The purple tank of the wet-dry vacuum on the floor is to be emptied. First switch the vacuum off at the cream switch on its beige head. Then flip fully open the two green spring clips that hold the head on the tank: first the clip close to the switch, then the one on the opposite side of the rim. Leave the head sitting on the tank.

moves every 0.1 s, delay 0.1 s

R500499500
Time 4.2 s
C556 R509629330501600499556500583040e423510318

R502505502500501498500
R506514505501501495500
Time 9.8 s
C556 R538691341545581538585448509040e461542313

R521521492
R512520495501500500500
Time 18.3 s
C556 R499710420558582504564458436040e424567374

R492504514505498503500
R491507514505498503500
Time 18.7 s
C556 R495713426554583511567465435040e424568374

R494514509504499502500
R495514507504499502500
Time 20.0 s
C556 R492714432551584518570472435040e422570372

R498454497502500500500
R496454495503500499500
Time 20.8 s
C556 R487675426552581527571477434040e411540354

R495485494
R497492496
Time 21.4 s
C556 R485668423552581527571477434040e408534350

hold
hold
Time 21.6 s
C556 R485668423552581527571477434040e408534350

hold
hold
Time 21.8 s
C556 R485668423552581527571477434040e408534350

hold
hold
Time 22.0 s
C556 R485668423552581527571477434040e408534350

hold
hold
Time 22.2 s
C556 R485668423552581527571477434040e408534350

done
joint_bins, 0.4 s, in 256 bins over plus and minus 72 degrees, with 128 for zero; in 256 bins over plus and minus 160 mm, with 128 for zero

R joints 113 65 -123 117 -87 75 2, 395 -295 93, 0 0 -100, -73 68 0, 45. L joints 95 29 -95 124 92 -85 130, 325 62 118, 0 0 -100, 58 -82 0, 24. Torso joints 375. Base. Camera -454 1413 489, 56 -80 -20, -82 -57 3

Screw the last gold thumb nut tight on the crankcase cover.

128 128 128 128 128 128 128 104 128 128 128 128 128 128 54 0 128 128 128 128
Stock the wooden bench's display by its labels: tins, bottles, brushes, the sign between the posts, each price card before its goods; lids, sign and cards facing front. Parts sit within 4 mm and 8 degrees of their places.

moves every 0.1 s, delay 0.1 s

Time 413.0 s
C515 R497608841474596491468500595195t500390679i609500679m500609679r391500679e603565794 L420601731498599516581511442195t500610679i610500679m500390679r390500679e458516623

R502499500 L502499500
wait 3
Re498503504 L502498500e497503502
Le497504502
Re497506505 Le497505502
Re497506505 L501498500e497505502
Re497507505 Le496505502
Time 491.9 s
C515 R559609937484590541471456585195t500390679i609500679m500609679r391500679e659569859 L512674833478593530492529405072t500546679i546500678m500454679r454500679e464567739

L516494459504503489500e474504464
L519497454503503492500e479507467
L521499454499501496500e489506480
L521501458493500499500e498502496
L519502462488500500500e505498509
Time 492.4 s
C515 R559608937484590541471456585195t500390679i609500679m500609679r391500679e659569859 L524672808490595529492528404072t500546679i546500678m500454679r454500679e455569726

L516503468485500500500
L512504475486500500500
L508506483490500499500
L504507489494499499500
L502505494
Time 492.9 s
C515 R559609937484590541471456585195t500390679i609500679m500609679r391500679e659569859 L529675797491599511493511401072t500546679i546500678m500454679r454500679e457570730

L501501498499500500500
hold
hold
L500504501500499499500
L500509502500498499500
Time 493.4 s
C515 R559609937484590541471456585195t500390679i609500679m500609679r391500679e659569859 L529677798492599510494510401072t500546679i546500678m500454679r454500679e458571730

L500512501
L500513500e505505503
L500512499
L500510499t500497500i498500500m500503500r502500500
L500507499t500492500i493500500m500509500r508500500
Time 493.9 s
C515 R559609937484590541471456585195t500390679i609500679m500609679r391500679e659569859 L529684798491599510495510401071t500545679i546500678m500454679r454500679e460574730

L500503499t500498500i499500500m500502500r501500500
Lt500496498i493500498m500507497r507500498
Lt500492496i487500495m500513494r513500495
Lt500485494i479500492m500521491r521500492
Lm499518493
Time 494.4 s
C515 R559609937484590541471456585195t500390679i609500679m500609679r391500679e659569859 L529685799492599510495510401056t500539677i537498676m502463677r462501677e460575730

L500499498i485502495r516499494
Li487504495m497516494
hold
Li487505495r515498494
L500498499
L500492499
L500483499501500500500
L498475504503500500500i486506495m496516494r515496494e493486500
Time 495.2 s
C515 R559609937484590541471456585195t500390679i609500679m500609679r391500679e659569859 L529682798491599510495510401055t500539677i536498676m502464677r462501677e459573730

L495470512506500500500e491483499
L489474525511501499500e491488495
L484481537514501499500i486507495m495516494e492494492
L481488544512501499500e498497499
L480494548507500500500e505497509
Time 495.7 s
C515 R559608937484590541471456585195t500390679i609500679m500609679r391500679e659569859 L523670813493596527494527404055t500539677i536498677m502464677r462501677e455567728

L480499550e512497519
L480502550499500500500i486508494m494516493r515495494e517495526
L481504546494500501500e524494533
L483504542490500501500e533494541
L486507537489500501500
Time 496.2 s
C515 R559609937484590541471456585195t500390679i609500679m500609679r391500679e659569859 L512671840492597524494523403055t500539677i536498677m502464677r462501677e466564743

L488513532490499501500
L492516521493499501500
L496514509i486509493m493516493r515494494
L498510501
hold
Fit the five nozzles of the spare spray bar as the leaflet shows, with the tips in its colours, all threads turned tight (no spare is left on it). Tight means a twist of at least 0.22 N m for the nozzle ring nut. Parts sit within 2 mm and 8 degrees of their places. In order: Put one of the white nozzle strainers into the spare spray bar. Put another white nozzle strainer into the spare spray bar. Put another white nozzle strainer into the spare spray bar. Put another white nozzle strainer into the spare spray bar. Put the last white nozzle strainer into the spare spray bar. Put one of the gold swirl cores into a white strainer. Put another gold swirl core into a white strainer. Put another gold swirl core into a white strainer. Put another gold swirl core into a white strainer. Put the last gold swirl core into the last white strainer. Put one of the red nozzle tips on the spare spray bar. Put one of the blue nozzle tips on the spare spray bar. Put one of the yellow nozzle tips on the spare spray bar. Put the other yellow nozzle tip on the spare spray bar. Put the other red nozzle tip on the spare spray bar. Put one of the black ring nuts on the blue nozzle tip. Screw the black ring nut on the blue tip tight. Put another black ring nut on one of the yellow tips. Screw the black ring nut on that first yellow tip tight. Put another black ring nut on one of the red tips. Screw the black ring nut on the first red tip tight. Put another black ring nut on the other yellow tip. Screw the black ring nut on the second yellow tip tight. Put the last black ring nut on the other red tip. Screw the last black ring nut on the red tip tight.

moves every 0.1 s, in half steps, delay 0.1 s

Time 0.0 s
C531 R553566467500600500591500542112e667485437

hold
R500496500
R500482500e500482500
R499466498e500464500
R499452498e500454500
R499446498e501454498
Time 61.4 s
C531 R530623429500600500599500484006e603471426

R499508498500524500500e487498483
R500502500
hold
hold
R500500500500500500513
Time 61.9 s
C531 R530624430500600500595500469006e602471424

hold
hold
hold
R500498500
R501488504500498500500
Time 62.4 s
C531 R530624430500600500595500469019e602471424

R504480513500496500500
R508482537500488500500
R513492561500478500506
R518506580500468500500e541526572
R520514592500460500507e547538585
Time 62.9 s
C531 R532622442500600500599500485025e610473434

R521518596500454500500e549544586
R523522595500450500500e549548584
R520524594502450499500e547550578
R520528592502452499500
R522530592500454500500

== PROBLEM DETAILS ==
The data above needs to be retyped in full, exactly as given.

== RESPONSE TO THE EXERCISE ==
The purple tank of the wet-dry vacuum on the floor is to be emptied. First switch the vacuum off at the cream switch on its beige head. Then flip fully open the two green spring clips that hold the head on the tank: first the clip close to the switch, then the one on the opposite side of the rim. Leave the head sitting on the tank.

moves every 0.1 s, delay 0.1 s

R500499500
Time 4.2 s
C556 R509629330501600499556500583040e423510318

R502505502500501498500
R506514505501501495500
Time 9.8 s
C556 R538691341545581538585448509040e461542313

R521521492
R512520495501500500500
Time 18.3 s
C556 R499710420558582504564458436040e424567374

R492504514505498503500
R491507514505498503500
Time 18.7 s
C556 R495713426554583511567465435040e424568374

R494514509504499502500
R495514507504499502500
Time 20.0 s
C556 R492714432551584518570472435040e422570372

R498454497502500500500
R496454495503500499500
Time 20.8 s
C556 R487675426552581527571477434040e411540354

R495485494
R497492496
Time 21.4 s
C556 R485668423552581527571477434040e408534350

hold
hold
Time 21.6 s
C556 R485668423552581527571477434040e408534350

hold
hold
Time 21.8 s
C556 R485668423552581527571477434040e408534350

hold
hold
Time 22.0 s
C556 R485668423552581527571477434040e408534350

hold
hold
Time 22.2 s
C556 R485668423552581527571477434040e408534350

done
joint_bins, 0.4 s, in 256 bins over plus and minus 72 degrees, with 128 for zero; in 256 bins over plus and minus 160 mm, with 128 for zero

R joints 113 65 -123 117 -87 75 2, 395 -295 93, 0 0 -100, -73 68 0, 45. L joints 95 29 -95 124 92 -85 130, 325 62 118, 0 0 -100, 58 -82 0, 24. Torso joints 375. Base. Camera -454 1413 489, 56 -80 -20, -82 -57 3

Screw the last gold thumb nut tight on the crankcase cover.

128 128 128 128 128 128 128 104 128 128 128 128 128 128 54 0 128 128 128 128
Stock the wooden bench's display by its labels: tins, bottles, brushes, the sign between the posts, each price card before its goods; lids, sign and cards facing front. Parts sit within 4 mm and 8 degrees of their places.

moves every 0.1 s, delay 0.1 s

Time 413.0 s
C515 R497608841474596491468500595195t500390679i609500679m500609679r391500679e603565794 L420601731498599516581511442195t500610679i610500679m500390679r390500679e458516623

R502499500 L502499500
wait 3
Re498503504 L502498500e497503502
Le497504502
Re497506505 Le497505502
Re497506505 L501498500e497505502
Re497507505 Le496505502
Time 491.9 s
C515 R559609937484590541471456585195t500390679i609500679m500609679r391500679e659569859 L512674833478593530492529405072t500546679i546500678m500454679r454500679e464567739

L516494459504503489500e474504464
L519497454503503492500e479507467
L521499454499501496500e489506480
L521501458493500499500e498502496
L519502462488500500500e505498509
Time 492.4 s
C515 R559608937484590541471456585195t500390679i609500679m500609679r391500679e659569859 L524672808490595529492528404072t500546679i546500678m500454679r454500679e455569726

L516503468485500500500
L512504475486500500500
L508506483490500499500
L504507489494499499500
L502505494
Time 492.9 s
C515 R559609937484590541471456585195t500390679i609500679m500609679r391500679e659569859 L529675797491599511493511401072t500546679i546500678m500454679r454500679e457570730

L501501498499500500500
hold
hold
L500504501500499499500
L500509502500498499500
Time 493.4 s
C515 R559609937484590541471456585195t500390679i609500679m500609679r391500679e659569859 L529677798492599510494510401072t500546679i546500678m500454679r454500679e458571730

L500512501
L500513500e505505503
L500512499
L500510499t500497500i498500500m500503500r502500500
L500507499t500492500i493500500m500509500r508500500
Time 493.9 s
C515 R559609937484590541471456585195t500390679i609500679m500609679r391500679e659569859 L529684798491599510495510401071t500545679i546500678m500454679r454500679e460574730

L500503499t500498500i499500500m500502500r501500500
Lt500496498i493500498m500507497r507500498
Lt500492496i487500495m500513494r513500495
Lt500485494i479500492m500521491r521500492
Lm499518493
Time 494.4 s
C515 R559609937484590541471456585195t500390679i609500679m500609679r391500679e659569859 L529685799492599510495510401056t500539677i537498676m502463677r462501677e460575730

L500499498i485502495r516499494
Li487504495m497516494
hold
Li487505495r515498494
L500498499
L500492499
L500483499501500500500
L498475504503500500500i486506495m496516494r515496494e493486500
Time 495.2 s
C515 R559609937484590541471456585195t500390679i609500679m500609679r391500679e659569859 L529682798491599510495510401055t500539677i536498676m502464677r462501677e459573730

L495470512506500500500e491483499
L489474525511501499500e491488495
L484481537514501499500i486507495m495516494e492494492
L481488544512501499500e498497499
L480494548507500500500e505497509
Time 495.7 s
C515 R559608937484590541471456585195t500390679i609500679m500609679r391500679e659569859 L523670813493596527494527404055t500539677i536498677m502464677r462501677e455567728

L480499550e512497519
L480502550499500500500i486508494m494516493r515495494e517495526
L481504546494500501500e524494533
L483504542490500501500e533494541
L486507537489500501500
Time 496.2 s
C515 R559609937484590541471456585195t500390679i609500679m500609679r391500679e659569859 L512671840492597524494523403055t500539677i536498677m502464677r462501677e466564743

L488513532490499501500
L492516521493499501500
L496514509i486509493m493516493r515494494
L498510501
hold
Fit the five nozzles of the spare spray bar as the leaflet shows, with the tips in its colours, all threads turned tight (no spare is left on it). Tight means a twist of at least 0.22 N m for the nozzle ring nut. Parts sit within 2 mm and 8 degrees of their places. In order: Put one of the white nozzle strainers into the spare spray bar. Put another white nozzle strainer into the spare spray bar. Put another white nozzle strainer into the spare spray bar. Put another white nozzle strainer into the spare spray bar. Put the last white nozzle strainer into the spare spray bar. Put one of the gold swirl cores into a white strainer. Put another gold swirl core into a white strainer. Put another gold swirl core into a white strainer. Put another gold swirl core into a white strainer. Put the last gold swirl core into the last white strainer. Put one of the red nozzle tips on the spare spray bar. Put one of the blue nozzle tips on the spare spray bar. Put one of the yellow nozzle tips on the spare spray bar. Put the other yellow nozzle tip on the spare spray bar. Put the other red nozzle tip on the spare spray bar. Put one of the black ring nuts on the blue nozzle tip. Screw the black ring nut on the blue tip tight. Put another black ring nut on one of the yellow tips. Screw the black ring nut on that first yellow tip tight. Put another black ring nut on one of the red tips. Screw the black ring nut on the first red tip tight. Put another black ring nut on the other yellow tip. Screw the black ring nut on the second yellow tip tight. Put the last black ring nut on the other red tip. Screw the last black ring nut on the red tip tight.

moves every 0.1 s, in half steps, delay 0.1 s

Time 0.0 s
C531 R553566467500600500591500542112e667485437

hold
R500496500
R500482500e500482500
R499466498e500464500
R499452498e500454500
R499446498e501454498
Time 61.4 s
C531 R530623429500600500599500484006e603471426

R499508498500524500500e487498483
R500502500
hold
hold
R500500500500500500513
Time 61.9 s
C531 R530624430500600500595500469006e602471424

hold
hold
hold
R500498500
R501488504500498500500
Time 62.4 s
C531 R530624430500600500595500469019e602471424

R504480513500496500500
R508482537500488500500
R513492561500478500506
R518506580500468500500e541526572
R520514592500460500507e547538585
Time 62.9 s
C531 R532622442500600500599500485025e610473434

R521518596500454500500e549544586
R523522595500450500500e549548584
R520524594502450499500e547550578
R520528592502452499500
R522530592500454500500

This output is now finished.